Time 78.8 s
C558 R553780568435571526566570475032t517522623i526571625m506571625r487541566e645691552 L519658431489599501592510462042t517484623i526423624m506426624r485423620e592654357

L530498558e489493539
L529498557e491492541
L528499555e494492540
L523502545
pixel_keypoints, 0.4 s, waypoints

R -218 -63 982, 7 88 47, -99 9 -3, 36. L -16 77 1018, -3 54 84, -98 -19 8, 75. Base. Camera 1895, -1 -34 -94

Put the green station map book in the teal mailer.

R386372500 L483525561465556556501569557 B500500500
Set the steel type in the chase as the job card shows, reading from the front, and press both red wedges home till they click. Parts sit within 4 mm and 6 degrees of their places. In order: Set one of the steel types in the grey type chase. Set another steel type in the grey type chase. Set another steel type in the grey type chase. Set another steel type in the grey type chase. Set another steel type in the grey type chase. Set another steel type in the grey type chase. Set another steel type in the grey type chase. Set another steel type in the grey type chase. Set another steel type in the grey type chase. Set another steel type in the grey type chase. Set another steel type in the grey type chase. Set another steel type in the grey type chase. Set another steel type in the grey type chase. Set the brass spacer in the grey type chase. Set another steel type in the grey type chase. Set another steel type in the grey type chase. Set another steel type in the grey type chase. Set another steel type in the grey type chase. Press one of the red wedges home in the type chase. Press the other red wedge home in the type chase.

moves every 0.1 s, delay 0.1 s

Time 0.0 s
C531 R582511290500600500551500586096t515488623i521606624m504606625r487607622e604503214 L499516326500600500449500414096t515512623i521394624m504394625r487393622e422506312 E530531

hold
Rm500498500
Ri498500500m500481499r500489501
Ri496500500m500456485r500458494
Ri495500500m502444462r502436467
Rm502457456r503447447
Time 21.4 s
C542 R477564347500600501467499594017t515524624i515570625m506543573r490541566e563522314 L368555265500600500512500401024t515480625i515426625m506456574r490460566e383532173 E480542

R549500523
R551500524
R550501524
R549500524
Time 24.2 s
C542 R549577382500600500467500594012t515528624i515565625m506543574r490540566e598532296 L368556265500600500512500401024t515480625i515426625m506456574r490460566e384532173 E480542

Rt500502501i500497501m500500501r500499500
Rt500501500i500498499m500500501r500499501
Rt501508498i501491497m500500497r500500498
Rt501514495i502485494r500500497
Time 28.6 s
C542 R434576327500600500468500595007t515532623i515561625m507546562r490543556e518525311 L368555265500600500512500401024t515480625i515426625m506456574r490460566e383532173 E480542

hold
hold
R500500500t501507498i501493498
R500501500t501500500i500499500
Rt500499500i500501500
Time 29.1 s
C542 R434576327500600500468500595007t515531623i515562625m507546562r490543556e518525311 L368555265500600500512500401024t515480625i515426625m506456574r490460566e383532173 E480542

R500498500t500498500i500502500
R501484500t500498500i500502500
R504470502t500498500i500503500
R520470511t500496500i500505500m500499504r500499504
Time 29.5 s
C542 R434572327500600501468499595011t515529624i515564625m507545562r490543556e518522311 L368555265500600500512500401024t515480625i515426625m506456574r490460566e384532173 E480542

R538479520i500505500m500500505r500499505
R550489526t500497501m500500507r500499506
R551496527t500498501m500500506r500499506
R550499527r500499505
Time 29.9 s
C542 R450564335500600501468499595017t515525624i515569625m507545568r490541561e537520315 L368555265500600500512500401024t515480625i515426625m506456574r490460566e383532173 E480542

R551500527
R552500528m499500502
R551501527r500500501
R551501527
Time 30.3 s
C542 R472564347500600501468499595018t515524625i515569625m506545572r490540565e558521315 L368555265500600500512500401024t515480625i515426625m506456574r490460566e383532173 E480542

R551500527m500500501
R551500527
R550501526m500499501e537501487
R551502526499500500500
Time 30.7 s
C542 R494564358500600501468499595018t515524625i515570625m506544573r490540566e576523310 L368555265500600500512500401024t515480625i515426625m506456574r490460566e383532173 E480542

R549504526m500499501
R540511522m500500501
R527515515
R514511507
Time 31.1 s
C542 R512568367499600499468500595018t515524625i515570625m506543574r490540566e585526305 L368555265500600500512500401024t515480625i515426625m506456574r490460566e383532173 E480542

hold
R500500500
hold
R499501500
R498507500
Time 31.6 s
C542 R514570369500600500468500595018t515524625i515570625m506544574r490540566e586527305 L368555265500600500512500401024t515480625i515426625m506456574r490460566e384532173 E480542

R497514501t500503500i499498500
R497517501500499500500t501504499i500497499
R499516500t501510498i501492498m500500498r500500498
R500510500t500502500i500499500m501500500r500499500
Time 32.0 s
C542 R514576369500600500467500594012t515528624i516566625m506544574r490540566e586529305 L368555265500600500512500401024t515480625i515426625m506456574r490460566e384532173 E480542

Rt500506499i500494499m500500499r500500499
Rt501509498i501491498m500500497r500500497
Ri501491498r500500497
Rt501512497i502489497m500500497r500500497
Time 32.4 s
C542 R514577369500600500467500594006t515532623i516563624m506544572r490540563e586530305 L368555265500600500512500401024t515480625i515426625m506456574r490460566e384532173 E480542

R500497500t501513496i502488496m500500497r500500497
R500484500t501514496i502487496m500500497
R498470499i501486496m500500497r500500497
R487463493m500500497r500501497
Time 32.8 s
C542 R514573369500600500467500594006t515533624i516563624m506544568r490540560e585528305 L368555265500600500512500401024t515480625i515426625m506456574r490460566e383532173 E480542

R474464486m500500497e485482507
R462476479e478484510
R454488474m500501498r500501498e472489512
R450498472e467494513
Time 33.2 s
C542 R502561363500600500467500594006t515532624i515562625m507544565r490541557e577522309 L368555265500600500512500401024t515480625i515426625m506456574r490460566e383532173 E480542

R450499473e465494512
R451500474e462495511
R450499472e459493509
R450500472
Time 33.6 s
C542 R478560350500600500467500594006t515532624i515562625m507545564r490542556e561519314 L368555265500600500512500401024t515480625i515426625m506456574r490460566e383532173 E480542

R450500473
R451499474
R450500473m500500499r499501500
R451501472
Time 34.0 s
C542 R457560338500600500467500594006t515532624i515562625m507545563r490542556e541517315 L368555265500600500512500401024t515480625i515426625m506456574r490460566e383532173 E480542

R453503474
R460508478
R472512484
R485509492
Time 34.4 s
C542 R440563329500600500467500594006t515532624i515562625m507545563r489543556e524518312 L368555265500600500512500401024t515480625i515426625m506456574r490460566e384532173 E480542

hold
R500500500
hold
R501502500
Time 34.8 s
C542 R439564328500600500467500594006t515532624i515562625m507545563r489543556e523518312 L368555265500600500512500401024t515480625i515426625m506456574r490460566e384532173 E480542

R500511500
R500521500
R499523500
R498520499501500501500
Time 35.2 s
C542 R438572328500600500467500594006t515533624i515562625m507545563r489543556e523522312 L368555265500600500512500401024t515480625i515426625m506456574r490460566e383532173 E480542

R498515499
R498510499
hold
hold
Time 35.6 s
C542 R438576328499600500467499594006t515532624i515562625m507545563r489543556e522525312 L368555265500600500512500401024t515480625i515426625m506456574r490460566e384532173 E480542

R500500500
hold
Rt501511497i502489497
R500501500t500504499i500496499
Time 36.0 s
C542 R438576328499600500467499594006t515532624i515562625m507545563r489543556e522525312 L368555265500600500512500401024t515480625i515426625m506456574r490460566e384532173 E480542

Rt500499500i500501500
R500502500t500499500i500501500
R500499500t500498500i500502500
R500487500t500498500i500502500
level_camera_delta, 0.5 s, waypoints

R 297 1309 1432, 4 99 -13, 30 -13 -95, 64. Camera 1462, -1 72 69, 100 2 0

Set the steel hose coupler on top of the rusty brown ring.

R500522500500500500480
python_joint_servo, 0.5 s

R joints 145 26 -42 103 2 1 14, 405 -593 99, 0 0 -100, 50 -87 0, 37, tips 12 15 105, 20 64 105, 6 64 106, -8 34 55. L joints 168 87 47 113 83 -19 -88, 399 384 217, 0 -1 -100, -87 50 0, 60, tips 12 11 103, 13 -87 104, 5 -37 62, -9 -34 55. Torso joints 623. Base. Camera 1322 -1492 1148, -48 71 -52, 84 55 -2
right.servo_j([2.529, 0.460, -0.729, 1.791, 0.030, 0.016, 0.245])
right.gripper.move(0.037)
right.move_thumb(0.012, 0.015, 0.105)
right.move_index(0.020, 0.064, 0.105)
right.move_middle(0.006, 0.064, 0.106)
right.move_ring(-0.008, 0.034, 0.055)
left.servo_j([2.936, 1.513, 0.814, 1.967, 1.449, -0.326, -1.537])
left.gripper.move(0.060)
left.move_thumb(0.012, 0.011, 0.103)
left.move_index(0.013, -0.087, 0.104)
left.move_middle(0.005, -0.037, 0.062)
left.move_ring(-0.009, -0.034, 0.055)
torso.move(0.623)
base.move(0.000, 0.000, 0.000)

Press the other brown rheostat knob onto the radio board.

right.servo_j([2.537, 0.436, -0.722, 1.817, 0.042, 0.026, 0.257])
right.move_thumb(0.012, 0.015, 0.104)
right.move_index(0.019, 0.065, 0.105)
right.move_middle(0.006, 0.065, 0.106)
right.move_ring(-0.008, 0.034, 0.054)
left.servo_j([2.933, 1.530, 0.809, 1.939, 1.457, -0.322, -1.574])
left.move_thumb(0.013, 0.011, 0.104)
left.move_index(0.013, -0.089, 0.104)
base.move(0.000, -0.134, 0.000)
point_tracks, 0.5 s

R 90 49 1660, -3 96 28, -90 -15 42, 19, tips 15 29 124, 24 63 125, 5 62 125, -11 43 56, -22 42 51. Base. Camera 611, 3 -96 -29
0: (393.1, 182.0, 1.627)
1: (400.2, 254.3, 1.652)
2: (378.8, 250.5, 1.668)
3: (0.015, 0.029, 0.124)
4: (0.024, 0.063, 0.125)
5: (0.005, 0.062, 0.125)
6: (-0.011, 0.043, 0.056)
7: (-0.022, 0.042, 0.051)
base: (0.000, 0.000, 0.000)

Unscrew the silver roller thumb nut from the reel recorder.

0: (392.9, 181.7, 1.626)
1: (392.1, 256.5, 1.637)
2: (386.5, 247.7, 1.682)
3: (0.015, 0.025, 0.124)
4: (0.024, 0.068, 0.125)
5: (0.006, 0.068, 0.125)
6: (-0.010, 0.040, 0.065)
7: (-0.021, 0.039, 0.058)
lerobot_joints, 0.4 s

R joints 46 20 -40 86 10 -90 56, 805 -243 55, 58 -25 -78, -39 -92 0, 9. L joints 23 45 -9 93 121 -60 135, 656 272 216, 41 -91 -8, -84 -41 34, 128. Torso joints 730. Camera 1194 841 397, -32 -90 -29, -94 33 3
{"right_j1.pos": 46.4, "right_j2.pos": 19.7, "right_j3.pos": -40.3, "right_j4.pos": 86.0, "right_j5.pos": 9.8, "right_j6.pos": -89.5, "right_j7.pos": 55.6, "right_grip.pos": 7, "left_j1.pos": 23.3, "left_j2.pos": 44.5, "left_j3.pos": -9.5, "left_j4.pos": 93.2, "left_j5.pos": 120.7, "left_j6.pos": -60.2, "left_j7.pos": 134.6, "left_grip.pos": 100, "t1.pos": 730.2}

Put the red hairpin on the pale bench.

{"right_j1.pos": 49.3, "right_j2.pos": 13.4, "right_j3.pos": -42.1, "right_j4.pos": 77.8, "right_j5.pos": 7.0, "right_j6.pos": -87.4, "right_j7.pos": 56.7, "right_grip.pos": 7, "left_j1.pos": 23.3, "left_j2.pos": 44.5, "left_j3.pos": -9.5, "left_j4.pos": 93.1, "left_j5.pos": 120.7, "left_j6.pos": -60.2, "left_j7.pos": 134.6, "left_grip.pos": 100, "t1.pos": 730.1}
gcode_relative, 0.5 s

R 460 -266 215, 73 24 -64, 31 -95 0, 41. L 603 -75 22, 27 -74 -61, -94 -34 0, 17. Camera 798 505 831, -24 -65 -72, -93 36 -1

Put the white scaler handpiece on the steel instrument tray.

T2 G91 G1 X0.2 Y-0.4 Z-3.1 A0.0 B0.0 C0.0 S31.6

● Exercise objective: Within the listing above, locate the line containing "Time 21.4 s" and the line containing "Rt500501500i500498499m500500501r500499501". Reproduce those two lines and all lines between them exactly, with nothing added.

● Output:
Time 21.4 s
C542 R477564347500600501467499594017t515524624i515570625m506543573r490541566e563522314 L368555265500600500512500401024t515480625i515426625m506456574r490460566e383532173 E480542

R549500523
R551500524
R550501524
R549500524
Time 24.2 s
C542 R549577382500600500467500594012t515528624i515565625m506543574r490540566e598532296 L368556265500600500512500401024t515480625i515426625m506456574r490460566e384532173 E480542

Rt500502501i500497501m500500501r500499500
Rt500501500i500498499m500500501r500499501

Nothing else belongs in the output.